Comprehensive management of ruptured and unruptured aneurysms, including microsurgical clipping, endovascular coiling, balloon- and stent-assisted techniques, emergency haemorrhage stabilisation, vasospasm management, and structured neuro-rehabilitation planning. Each pathway is designed to secure the aneurysm while safeguarding cerebral circulation and long-term neurological recovery.
State-of-the-art neurovascular infrastructure supports safe and timely intracranial aneurysm treatment in Yelahanka, from emergency admission to recovery. Our environment combines advanced imaging, surgical precision, and continuous monitoring to minimise risk at every stage. Core capabilities include:
High-resolution CT and CT angiography for rapid diagnosis
Dedicated biplane neuro-angiography suites
Fully equipped neurosurgical operating theatres with microscopy
Continuous intracranial and haemodynamic monitoring systems
Neuro-intensive care units with vasospasm surveillance protocols
Immediate laboratory and transfusion support
Integrated rehabilitation services for post-treatment recovery
This comprehensive ecosystem ensures stability during critical hours and structured follow-up thereafter.
A sudden, severe “worst-ever” headache, neck stiffness, vomiting, or brief loss of consciousness requires emergency evaluation. Immediate imaging helps confirm bleeding and guides urgent intervention to prevent further complications.
Not always. Small, stable aneurysms may be monitored. Treatment is recommended when the size, location, or shape increases the rupture risk. Decisions are individualised after detailed imaging and risk assessment.

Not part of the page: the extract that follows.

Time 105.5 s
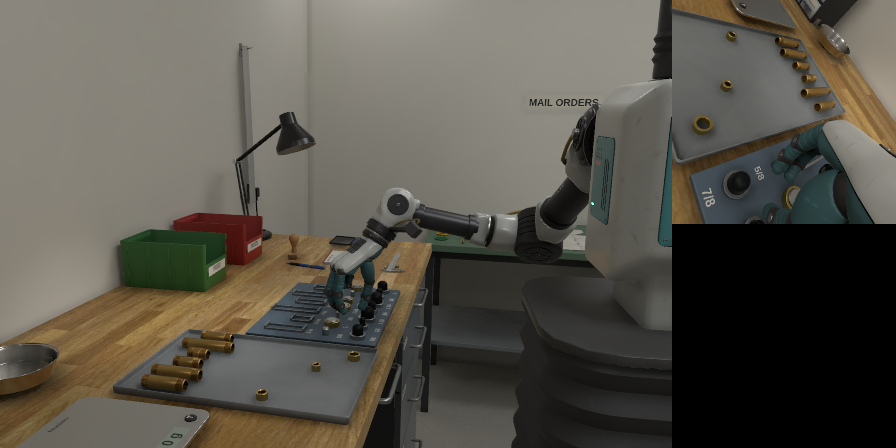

Recovery varies. Many patients remain in the hospital for several days under monitoring. Fatigue and mild headaches are common initially, but gradual improvement is expected with structured follow-up and rehabilitation support.
Both are safe when chosen appropriately. Coiling is less invasive and often allows faster recovery, while clipping may provide more durable results for certain aneurysm shapes. The choice depends on anatomy and rupture status.
Yes. Even after successful intracranial aneurysm treatment in Yelahanka, periodic imaging ensures the aneurysm remains sealed and helps detect rare recurrences early, providing continued reassurance and safety.